Ja urodziłam się stópkami do przodu naturalnie. Dobrze, że ważyłam tylko 2700. Dzisiaj to byłoby nie do pomyślenia, od razu zrobiliby mamie cesarkę, a kiedyś....

2016-06-04 08:14

magiczny dokładnie, kiedyś bardzo często stosowano tą praktykę, albo nawet nie obracano (moja ciocia starszej daty tak miała, dopiero podczas akcji porodowej z zaskoczeniem zauważono że pierwsza wychodzi nie główka.. okropność..wymęczyła się strasznie no ale urodziła) co wiązało się z bardzo dużym ryzykiem komplikacji i powikłań podczas porodów. Ogólnie kiedyś mało rozwinięta diagnostyka wydaje mi się że miała swoje plusy i minusy. Plusem było to, że każdy rdzic nie wiedząc co się kryje w brzuszku oczekiwał jednego zdrowego dziecka. Dzisiejsze oczekiwania rodziców wg. mnie niekiedy są patologicznie ukierunkowane. Musi być chłopiec/dziewczynka, włosy blond/ciemne itd.. bo jak nie to życiowa tragedia. A kiedyś człowiek marzył tylko o tym by było całe, zdrowe i miało po pięć paluszków ;) Minus wiadomo wszelkie choroby i wady, które teraz można leczyć jeszcze przez brzuszek ale chyba mocno odbiegłam od tematu ;) Wracając do głównego wątku powiedzcie dziewczyny z ułożeniami pośladkowymi czy poprzecznymi Czy miałyście usg chwilkę przed porodem? Ja powiem szczerze, mimo że czułam się zaopiekowana idealnie przez lekarkę prowadzącą, która pracowała w szpitalu w którym rodziłam nie miałam zleconego badania usg przed cięciem.
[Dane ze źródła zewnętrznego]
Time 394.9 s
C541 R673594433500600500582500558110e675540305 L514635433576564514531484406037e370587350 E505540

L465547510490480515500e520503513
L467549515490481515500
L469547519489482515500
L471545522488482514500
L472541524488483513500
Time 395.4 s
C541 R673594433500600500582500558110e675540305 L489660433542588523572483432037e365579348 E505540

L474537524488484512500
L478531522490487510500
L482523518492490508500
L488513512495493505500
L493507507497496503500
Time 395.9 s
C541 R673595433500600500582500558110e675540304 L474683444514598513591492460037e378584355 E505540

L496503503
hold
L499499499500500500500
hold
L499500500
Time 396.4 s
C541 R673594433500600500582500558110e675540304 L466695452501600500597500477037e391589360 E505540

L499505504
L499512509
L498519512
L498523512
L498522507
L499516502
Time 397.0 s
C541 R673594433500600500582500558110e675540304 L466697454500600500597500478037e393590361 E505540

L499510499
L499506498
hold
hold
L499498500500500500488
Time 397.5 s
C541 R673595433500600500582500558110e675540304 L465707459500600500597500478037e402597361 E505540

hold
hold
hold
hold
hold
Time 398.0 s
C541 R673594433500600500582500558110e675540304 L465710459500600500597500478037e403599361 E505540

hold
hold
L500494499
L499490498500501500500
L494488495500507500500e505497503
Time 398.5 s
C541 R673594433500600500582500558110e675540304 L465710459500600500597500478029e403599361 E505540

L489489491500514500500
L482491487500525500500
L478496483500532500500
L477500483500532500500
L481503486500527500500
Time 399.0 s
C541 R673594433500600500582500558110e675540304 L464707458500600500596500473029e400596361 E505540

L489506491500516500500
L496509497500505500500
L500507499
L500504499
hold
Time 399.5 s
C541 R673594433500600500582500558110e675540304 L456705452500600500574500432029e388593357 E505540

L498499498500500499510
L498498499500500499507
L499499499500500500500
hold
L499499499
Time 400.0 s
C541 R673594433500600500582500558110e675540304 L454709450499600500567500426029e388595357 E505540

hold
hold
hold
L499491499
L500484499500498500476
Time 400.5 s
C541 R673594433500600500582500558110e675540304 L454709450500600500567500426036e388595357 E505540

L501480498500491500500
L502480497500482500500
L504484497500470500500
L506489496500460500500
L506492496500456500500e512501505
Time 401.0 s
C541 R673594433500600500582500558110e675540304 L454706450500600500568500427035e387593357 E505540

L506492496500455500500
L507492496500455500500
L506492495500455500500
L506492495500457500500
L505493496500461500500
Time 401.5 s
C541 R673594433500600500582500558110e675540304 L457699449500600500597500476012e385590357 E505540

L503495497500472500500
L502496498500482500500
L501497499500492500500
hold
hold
Co prawda robiłam USG w czwartek, zaraz po nim w piątek musiałam zgłosić się już do szpitala, a w poniedziałek okazało się że jest już rozwarcie i muszą w miarę szybko ciąż. Zdziwiło mnie jednak, że nikt nie wspomniał nawet przed porodem o świeższym USG. Co prawda byłam pewna że mały się nie obrócił, bo czułam dokładnie że głowę ma pod żebrami ;) ale zdziwiłam się ;)

2016-06-03 22:12

Kiedyś, kiedy jeszcze nie było możliwości wykonywania badań USG, właśnie obracano dzieci, przy porodzie, kiedy było źle ułożone. Moja mama opowiadała mi, że to jest okropny ból... Sama, osobiście nie zgodziłabym się na obracanie dziecka, ze względu na zdrowie dziecka i tego okropnego bólu. I co do samego obracania się, to dziecko potrafi się obrócić nawet w dniu porodu, dlatego tak bardzo ważne jest USG przed porodem

2016-06-03 16:06

Ja też bym się nie zgodziła na obracanie dziecka. Br... wolę mieć cesarkę...

2016-06-03 12:34

U mnie w każdej z trzech ciąż dziewczyny były odwrócone główką w dół. Jeżeli chodzi o obracanie dziecka, to chyba bym się nie zdecydowała. Ważne dla mnie jest to, aby dziecko urodziło się zdrowe, a nie sam sposób przyjścia na świat - cesarskie cięcie, czy poród siłami natury. Obracanie dziecka wiąże się z ryzykiem przedwczesnego porodu i dlatego nie podjęłabym się takiego ryzyka, nawet pod okiem super specjalisty.

2016-06-03 11:52

U mnie dwie ciąże i dzieci ułożone główkowo - poród szybki i sprawny :) Córka od 26 tygodnia była ułożona główką w dół, natomiast synek przekręcił się w 32 tygodniu dopiero. Moja bratowa rodziła w UK i mały był ułożony pośladkowo i położna pytała się czy chce urodzić naturalnie bo taki poród jest możliwy. Zdecydował się na cc ze względu na dużą wadę wzroku.

2016-06-02 21:21

A mój synek z tych 5%maluchów, które nie chciały sie obrócić do końca ;) (położenie podłużne miednicowe - czyli tzw pośladkowe) do 34t jeszcze liczyłam na to, ze da radę sie obrócić jednak pozostał w swojej pozycji do dnia porodu. Rozmawiając z lekarka o prawdopodobieństwie obrotu juz w 32t przygotowywała mnie psychicznie na cc , bo brzuch był maly wiec miejsca do figli nie bylo dużo. I miała rację ;) Poinformowala mnie że gdyby to była moja druga ciąża moglybysmy rozważać poród sn, jednak u pierworódki zawsze kończą cięciem. Co do obrotu zewnętrznego czytałam, ze w jednym z Warszawskich szpitali przyjmuje lekarz który podejmuje się obracania. Dla mnie jednak to zbyt duże ryzyko i nigdy bym się na to nie zdecydowala, zwłaszcza że nawet po takim obrocie nie ma gwarancji, ze maluch ponownie nie fiknie koziołka;)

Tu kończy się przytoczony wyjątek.